Прошли долгие, мучительные мгновения прежде, чем на поляне показалась она. Высохшая до торчащих ребер, с подкашивающимися от бессилия задними лапами и побелевшими от слепоты глазами. Она шла медленно, наощупь выбирая, куда поставить лапу. И от этого ужасающего зрелища на глаза непроизвольно навернулись слезы, так и норовившие окропить собой ненасытную, жадную до страданий землю. Но даже плачевное состояние не могло сломать Джеку: едва она поняла, что пришла на нужную поляну, легла на пожухшую траву и вновь скрестила лапы в излюбленном жесте. Я стоял, не в силах пошевелиться. Собака тоже замерла. Чувствовала, что я рядом, слышала мое дыхание, но силы, чудом сбереженные для нашей встречи, были истрачены, чтобы прийти на наше с ней место. А теперь окончательно оставили ее.
Она начала водить головой в разные стороны, пытаясь поймать хоть отзвук моего движения. Ненавязчивый аромат кожи, что выдаст с лихвой мое присутствие. И сердце окончательно разбилось. Я бросился к собаке, нещадно ломая тяжелыми ботинками ссохшийся хворост. Выдавая свое положение. И на звуки моих движений собака откликнулась с надеждой вскинутой головой. В пару шагов я оказался рядом с песелем и запустил пальцы в ее порядком поседевшую холку. Провел ладонями по впалым от болезни бокам. Погладил израненные передние лапы, что брали на себя весь удар ветвей, о которые она спотыкалась при ходьбе по лесу.
Джека попыталась гавкнуть в знак приветствия, но вместо привычного мне лая послышался сдавленный хрип.
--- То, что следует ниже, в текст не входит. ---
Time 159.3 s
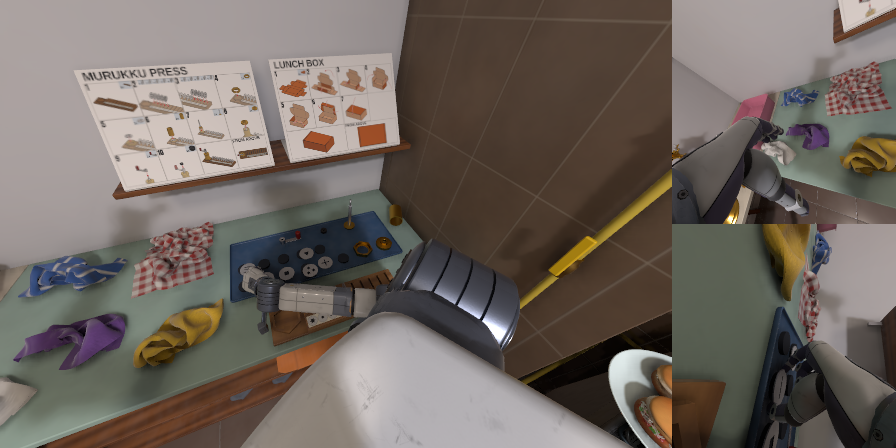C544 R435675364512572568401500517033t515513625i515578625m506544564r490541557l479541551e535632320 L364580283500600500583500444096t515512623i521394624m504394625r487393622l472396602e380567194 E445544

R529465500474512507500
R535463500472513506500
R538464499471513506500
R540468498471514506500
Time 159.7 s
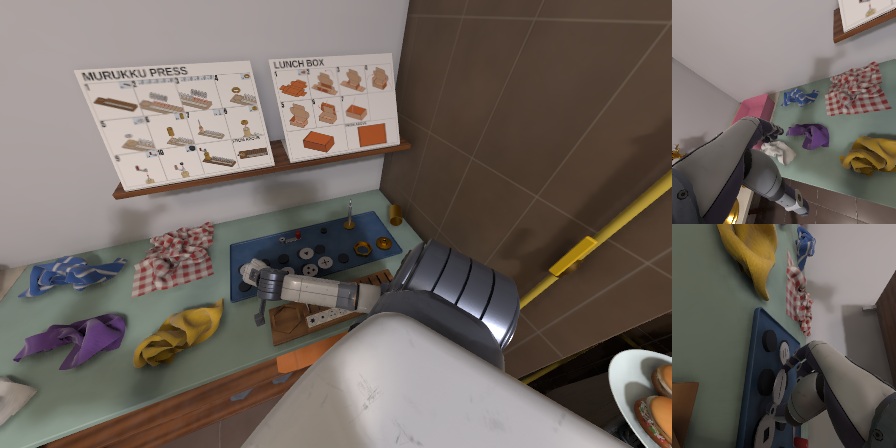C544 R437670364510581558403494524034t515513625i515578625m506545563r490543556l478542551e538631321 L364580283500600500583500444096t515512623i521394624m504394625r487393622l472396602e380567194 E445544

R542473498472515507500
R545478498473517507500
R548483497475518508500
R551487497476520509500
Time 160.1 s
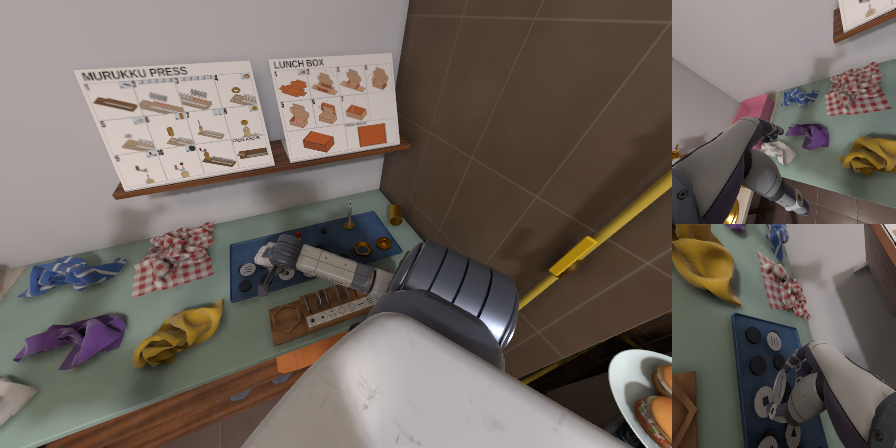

Я не мог оторвать ошарашенный взгляд и беззвучно плакал. Слезы катились по щекам, прокладывая влажные дорожки и бесшумно падая в траву. Тогда та, чувствуя мое горе, начала вылизывать руки и безостановочно тыкаться сухим, горячим носом в ладони, выражая свою любовь единственным доступным способом.
Но вдруг среди всей этой пропитанной скорбью обстановки появился третий.
- Люц, она ждала тебя, - сдавленным от плохо скрываемых слез голосом произнес вышедший. Под два метра ростом. Светлые, пшеничные волосы, развевавшиеся на ветру, едва доставали до плеч. Глубокие, синие глаза смотрели в душу, способные вытащить из нее всю подноготную. Слегка пухлые губы изогнулись в опечаленной улыбке. А за спиной два огромных белых крыла. – Она каждый день приходила сюда и выла от бессилия, боли и бесцельного ожидания. Она верила, что дождется тебя, упорно находя в себе силы, через адские муки раз за разом приходя на заветную полянку. Но в один момент просто сорвала голос от натуги, прекрасно понимая, что сил на восстановление попросту не осталось. Она очень больна, но люди, если я правильно понимаю, обычно называют это старостью.